The messages we send to kids last a lifetime and they are not often about the times table or coordinating conjunctions or how many planets are in the skies. It is the personal messages and connections that are remembered. It is the belief a teacher instills that we can do that resonates through the years. It is that one book that made a special impression that we remember. That is a lesson we all must take into every interaction we have with a child.

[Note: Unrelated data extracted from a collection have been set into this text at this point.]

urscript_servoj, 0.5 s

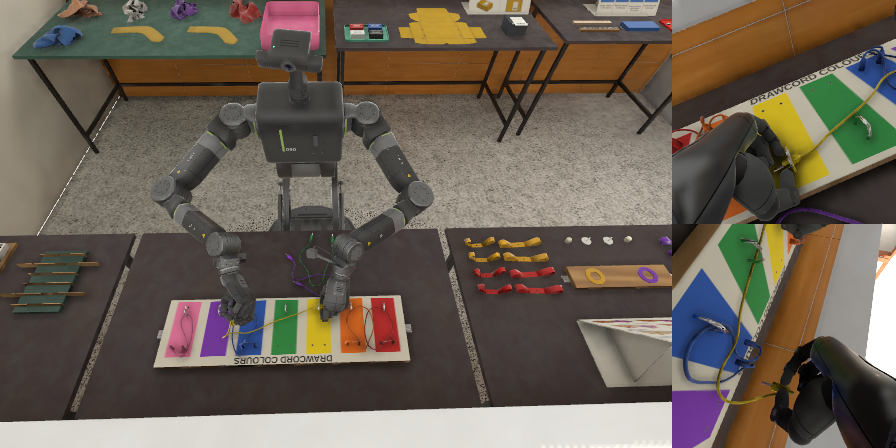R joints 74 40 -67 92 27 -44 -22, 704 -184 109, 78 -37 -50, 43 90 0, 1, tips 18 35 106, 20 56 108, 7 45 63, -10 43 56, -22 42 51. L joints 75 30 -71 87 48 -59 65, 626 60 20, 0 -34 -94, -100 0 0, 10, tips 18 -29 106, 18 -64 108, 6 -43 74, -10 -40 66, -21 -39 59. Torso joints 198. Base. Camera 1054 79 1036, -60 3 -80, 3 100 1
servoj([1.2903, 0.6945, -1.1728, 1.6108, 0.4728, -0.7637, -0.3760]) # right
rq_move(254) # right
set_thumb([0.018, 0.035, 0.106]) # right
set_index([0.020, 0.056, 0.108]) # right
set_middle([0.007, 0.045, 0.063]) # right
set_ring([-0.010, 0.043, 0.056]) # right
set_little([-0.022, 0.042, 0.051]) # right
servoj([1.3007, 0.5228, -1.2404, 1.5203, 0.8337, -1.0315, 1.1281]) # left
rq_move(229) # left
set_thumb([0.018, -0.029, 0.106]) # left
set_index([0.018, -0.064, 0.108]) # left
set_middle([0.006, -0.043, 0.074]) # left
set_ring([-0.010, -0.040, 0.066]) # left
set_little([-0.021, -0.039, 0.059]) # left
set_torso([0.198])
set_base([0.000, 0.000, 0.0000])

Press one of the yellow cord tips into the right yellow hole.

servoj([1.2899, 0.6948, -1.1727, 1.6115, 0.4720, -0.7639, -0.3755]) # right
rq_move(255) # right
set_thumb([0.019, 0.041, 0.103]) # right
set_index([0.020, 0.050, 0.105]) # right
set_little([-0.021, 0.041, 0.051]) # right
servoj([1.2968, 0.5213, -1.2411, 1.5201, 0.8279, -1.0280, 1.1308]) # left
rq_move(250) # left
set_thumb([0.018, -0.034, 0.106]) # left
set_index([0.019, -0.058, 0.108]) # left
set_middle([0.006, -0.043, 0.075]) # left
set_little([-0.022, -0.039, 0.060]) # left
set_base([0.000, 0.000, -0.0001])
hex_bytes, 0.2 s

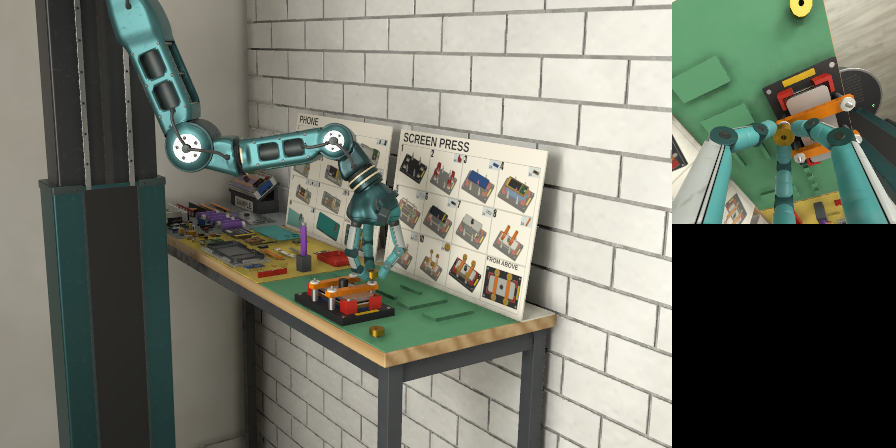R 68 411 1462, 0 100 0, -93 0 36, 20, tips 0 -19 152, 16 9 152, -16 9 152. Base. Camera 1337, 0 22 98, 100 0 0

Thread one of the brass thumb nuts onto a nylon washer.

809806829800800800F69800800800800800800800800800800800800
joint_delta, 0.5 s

PERSONAL RELATIONSHIPS MAKE SCHOOL FUN
The Fun They Had
Nearly seventy years ago, in 1951, science fiction writer Isaac Asimov told the story of two children who found a book. They didn't know what it was because they had never seen a "real" book. All they knew were the electronic books in their "mechanical teachers." Asimov, who spent some time teaching college students, but never taught elementary kids (although he did write quite a few books for young children), instinctively knew that children need human interaction...even in school.
...She was thinking about the old schools they had when her grandfather’s grandfather was a little boy. All the kids from the whole neighborhood came, laughing and shouting in the schoolyard, sitting together in the schoolroom, going home together at the end of the day. They learned the same things so they could help one another on the homework and talk about it.
And the teachers were people...
The mechanical teacher was Hashing on the screen: “When we add the fractions 1/ 2 and 1/ 4...”
Margie was thinking about how the kids must have loved it in the old days. She was thinking about the fun they had.